C++ Program For Moving Last Element To Front Of A Given Linked List
Write a function that moves the last element to the front in a given Singly Linked List. For example, if the given Linked List is 1->2->3->4->5, then the function should change the list to 5->1->2->3->4. Algorithm: Traverse the list till the last node. Use two pointers: one to store the address of the last node and the other for the address of the second last node. After the end of the loop do the following operations.
- Make second last as last (secLast->next = NULL).
- Set next of last as head (last->next = *head_ref).

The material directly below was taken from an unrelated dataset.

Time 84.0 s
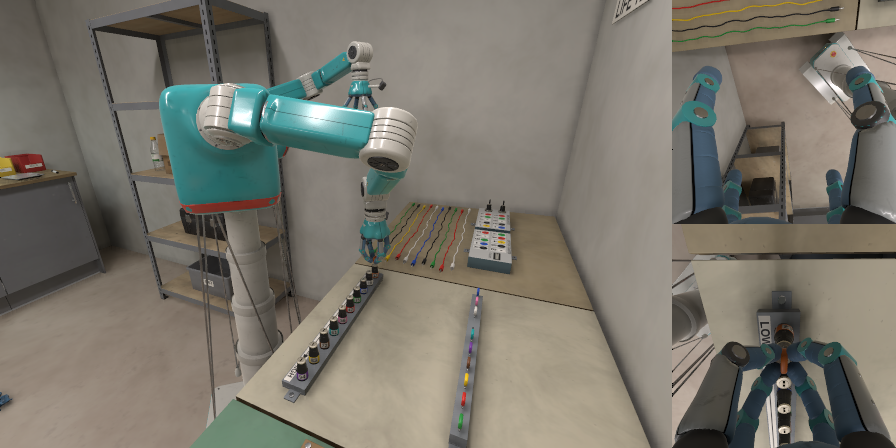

- Make last as head ( *head_ref = last).
C++
#include <bits/stdc++.h>
using namespace std;
class Node
{
public :
int data;
Node *next;
};
void moveToFront(Node **head_ref)
{
if (*head_ref == NULL ||
(*head_ref)->next == NULL)
return ;
Node *secLast = NULL;
Node *last = *head_ref;
while (last->next != NULL)
{
secLast = last;
last = last->next;
}
secLast->next = NULL;
last->next = *head_ref;
*head_ref = last;
}
void push(Node** head_ref,
int new_data)
{
Node* new_node = new Node();
new_node->data = new_data;
new_node->next = (*head_ref);
(*head_ref) = new_node;
}
void printList(Node *node)
{
while (node != NULL)
{
cout << node->data << " " ;
node = node->next;
}
}
int main()
{
Node *start = NULL;
push(&start, 5);
push(&start, 4);
push(&start, 3);
push(&start, 2);
push(&start, 1);
cout <<
"Linked list before moving last to front" ;
printList(start);
moveToFront(&start);
cout <<
"Linked list after removing last to front" ;
printList(start);
return 0;
}
|
Output:
Linked list before moving last to front
1 2 3 4 5
Linked list after removing last to front
5 1 2 3 4
Time Complexity: O(n) where n is the number of nodes in the given Linked List.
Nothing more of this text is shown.